Nilai tersebut kemudian menjiwai empat nilai lainnya. Dengan demikian, nilai kedua ialah kemanusiaan yang adil dan beradab berdasarkan keimanan kepada Tuhan Yang Maha Esa, dan sila yang lainnya sampai sila lima yang berdasarkan sila yang pertama. Dari sini dapat ditarik asumsi bahwa nilai pertama mempunyai fungsi ganda, satu sisi merupakan salah satu nilai dari lima nilai dasar, pada sisi lain sila ini menempati inti (core) yang menjiwai, mewarnai, atau mendasari, serta mengarahkan empat nilai lainnya. Asumsi ini menurut penulis sangat beralasan. Hal itu tergambar pada lambang burung garuda yakni gambar bintang yang mengambil sebagian daerah empat lambang lainnya.

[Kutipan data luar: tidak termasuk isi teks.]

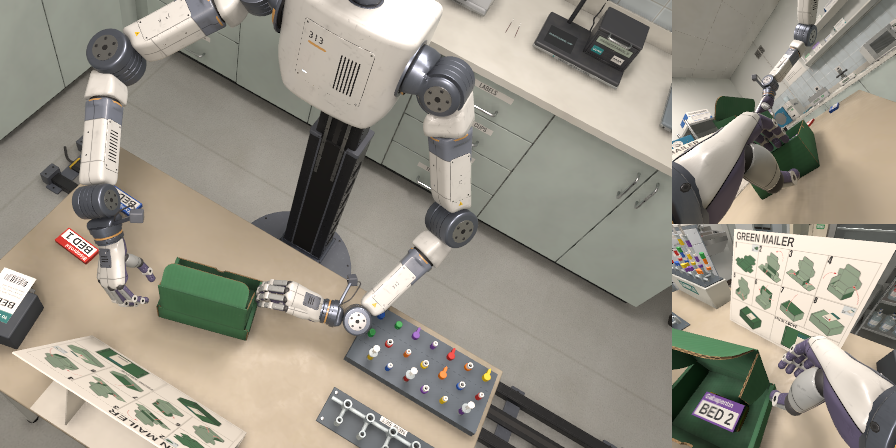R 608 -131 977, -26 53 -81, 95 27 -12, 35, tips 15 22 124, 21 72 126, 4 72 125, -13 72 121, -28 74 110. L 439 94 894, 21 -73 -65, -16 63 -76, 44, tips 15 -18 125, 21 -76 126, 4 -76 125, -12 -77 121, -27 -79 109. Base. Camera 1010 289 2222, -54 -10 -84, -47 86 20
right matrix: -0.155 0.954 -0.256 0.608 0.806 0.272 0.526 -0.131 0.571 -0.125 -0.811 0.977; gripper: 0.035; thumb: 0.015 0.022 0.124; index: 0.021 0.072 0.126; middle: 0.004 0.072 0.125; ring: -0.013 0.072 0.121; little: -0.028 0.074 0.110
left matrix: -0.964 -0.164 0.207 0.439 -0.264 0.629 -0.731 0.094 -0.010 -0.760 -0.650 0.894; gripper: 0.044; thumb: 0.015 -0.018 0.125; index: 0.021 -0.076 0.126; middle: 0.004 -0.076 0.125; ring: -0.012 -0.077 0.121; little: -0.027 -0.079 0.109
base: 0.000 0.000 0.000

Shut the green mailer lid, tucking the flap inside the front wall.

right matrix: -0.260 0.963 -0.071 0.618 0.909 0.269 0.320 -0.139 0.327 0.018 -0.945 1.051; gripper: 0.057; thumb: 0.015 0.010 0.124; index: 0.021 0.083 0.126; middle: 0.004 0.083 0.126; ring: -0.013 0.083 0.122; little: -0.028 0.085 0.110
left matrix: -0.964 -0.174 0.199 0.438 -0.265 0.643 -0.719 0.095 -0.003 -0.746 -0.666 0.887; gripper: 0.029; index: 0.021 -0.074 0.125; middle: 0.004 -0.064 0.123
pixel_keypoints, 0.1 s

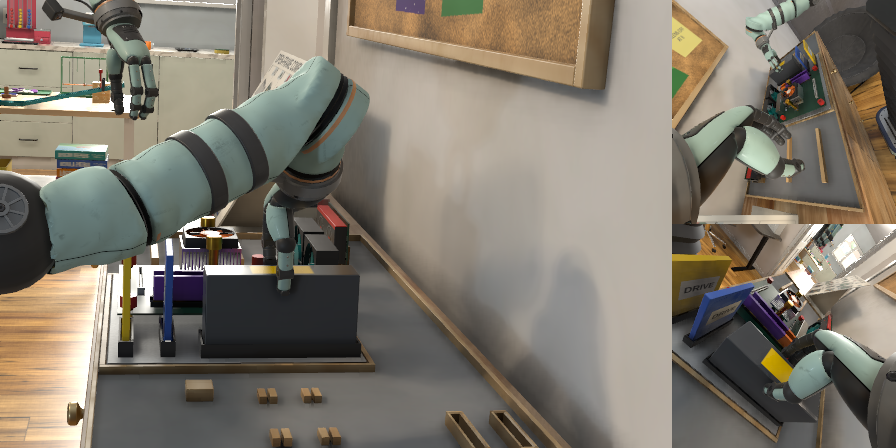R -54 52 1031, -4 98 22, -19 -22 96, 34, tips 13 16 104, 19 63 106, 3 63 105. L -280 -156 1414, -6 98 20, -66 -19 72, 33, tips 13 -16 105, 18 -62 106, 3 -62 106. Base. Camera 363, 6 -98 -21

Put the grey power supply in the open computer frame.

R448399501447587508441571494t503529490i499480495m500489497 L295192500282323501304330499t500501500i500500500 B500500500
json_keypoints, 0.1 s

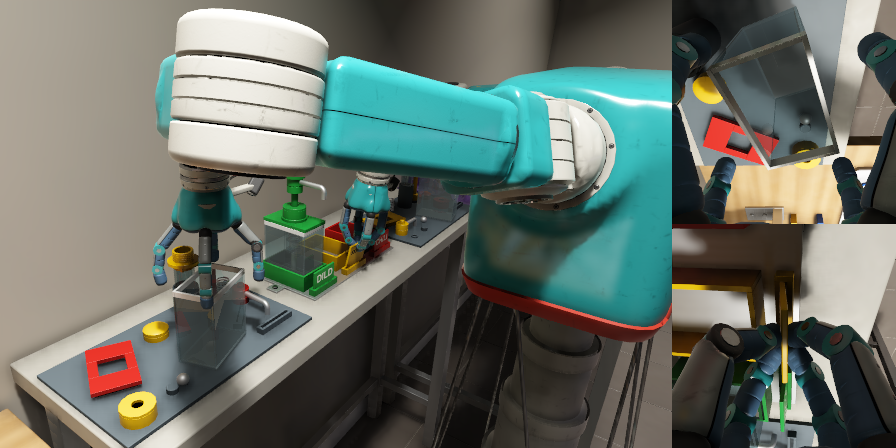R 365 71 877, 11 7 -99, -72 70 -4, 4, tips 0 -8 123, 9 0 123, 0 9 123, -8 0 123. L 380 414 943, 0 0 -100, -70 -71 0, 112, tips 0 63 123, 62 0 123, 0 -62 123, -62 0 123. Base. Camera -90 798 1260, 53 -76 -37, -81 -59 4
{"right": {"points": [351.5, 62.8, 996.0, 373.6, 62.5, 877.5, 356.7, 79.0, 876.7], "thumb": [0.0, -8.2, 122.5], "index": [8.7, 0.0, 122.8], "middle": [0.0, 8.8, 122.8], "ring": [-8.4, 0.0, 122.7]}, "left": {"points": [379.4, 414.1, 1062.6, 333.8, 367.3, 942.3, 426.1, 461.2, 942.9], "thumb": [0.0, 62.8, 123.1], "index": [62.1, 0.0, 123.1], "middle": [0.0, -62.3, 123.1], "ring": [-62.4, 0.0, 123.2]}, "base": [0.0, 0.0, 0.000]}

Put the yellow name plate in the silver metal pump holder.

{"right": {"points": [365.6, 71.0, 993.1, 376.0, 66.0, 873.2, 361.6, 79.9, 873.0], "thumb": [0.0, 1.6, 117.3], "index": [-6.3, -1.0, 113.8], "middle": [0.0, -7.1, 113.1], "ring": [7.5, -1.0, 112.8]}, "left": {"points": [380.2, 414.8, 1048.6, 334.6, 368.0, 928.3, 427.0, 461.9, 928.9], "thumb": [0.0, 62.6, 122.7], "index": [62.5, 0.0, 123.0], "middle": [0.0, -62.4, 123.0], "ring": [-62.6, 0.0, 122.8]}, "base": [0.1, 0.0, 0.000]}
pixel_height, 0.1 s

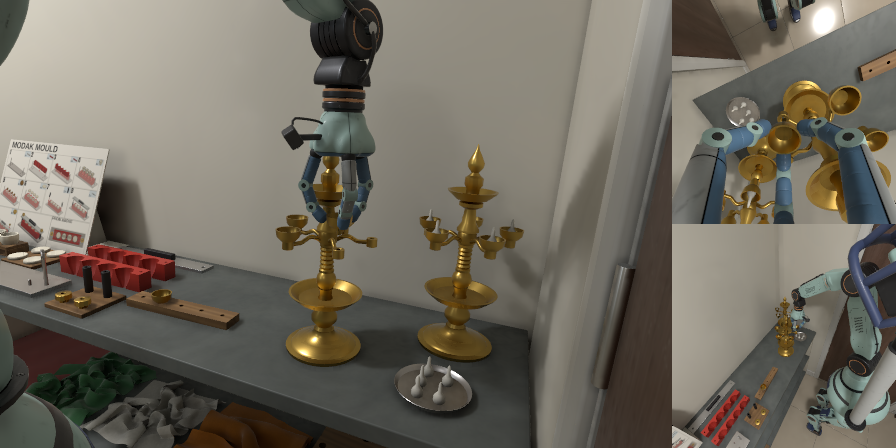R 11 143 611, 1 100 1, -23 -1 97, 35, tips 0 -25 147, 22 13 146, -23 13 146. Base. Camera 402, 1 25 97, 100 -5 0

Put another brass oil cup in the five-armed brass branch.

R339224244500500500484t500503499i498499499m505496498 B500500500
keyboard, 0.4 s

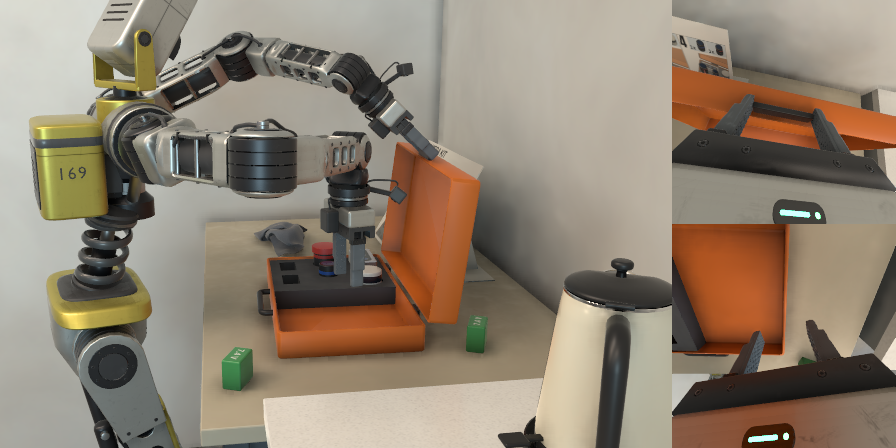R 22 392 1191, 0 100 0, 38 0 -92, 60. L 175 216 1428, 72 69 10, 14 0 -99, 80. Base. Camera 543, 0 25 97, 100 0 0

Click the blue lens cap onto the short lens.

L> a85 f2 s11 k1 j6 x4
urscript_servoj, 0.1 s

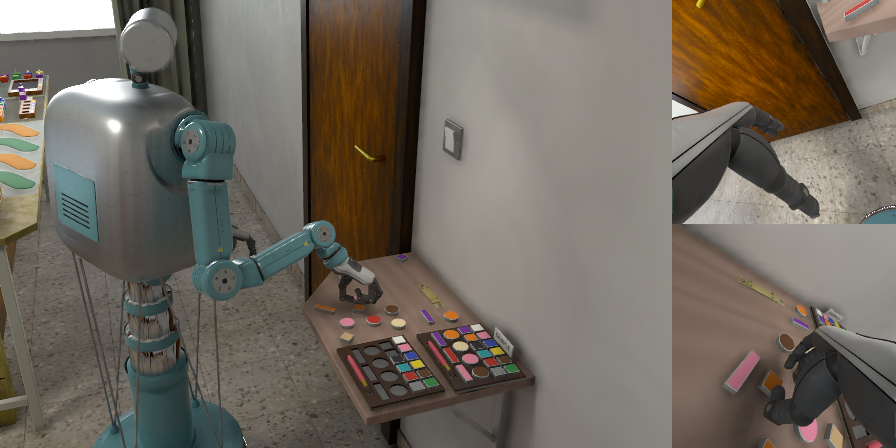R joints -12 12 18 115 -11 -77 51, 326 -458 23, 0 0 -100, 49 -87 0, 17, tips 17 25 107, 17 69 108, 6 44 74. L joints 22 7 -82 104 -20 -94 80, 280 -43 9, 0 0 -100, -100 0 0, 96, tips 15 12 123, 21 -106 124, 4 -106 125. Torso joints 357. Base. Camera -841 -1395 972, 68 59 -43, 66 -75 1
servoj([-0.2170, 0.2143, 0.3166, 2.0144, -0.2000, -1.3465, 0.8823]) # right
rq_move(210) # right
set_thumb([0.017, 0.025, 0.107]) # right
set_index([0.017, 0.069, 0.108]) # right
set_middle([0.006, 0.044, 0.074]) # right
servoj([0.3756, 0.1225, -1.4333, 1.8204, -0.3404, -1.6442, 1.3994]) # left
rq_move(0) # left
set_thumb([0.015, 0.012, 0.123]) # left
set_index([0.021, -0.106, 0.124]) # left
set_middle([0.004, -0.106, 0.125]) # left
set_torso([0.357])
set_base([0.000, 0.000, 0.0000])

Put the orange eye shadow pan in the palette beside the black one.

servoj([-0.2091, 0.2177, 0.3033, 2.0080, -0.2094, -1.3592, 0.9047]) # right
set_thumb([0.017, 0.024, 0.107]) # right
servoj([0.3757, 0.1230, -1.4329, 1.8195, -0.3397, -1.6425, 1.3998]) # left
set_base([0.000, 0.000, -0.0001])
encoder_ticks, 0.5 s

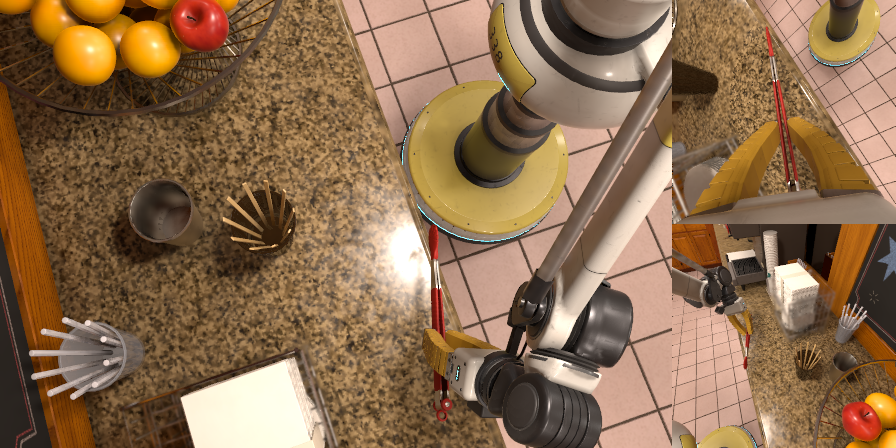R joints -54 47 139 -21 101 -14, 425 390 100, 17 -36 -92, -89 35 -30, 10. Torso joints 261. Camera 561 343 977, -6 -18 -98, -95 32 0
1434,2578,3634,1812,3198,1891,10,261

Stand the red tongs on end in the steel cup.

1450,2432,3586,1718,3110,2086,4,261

Dari situ saja, jika pendidikan berdasarkan Pancasila berarti pendidikan harus menjadikan keimanan kepada Tuhan Yang Maha Esa menjadi inti pendidikan. Berarti pula, pendidikan harus dapat mengantarkan output pendidikan yang memiliki keimanan, ketakwaan, dan berkarakter (akhlak) luhur. Hal ini sangat serasi dengan tujuan pendidikan yang menyatakan pendidikan memanusiakan manusia.

Sudah saatnya, pendidikan kita tidak hanya berorientasi kognitif , tetapi harus mampu digiring pada pengetahuan yang integratif, seimbang antara IQ, EQ, dan SQ. Jika dunia pendidikan kita masih memaksakan diri hanya mengedepankan aspek rasio, bukan tidak mungkin masa kehancuran akan menunggu kita, seperti halnya dunia Barat. Menurut Nietzsche (1844-1900), Barat telah mengalami kekeliruan besar, yaitu mereka terlalu mendewakan rasio sehingga mereka berada di ambang kehancuran. Seperti yang diungkapkan juga oleh Capra, kekeliruan Barat adalah karena kebudayaannya dibangun hanya dengan menggunakan paradigma rasionalisme yang kemudian melahirkan positivisme.

Tidak ada alasan lagi untuk menunda rekonstruksi paradigma pendidikan kita menuju pendidikan yang integratif, agenda pendidikan yang tidak hanya mengembangkan koginisi, melainkan cerdas spiritual, emosi, dan inteligensinya. (Penulis Staf Pengajar di STAI Al-Musdariyah Cimahi).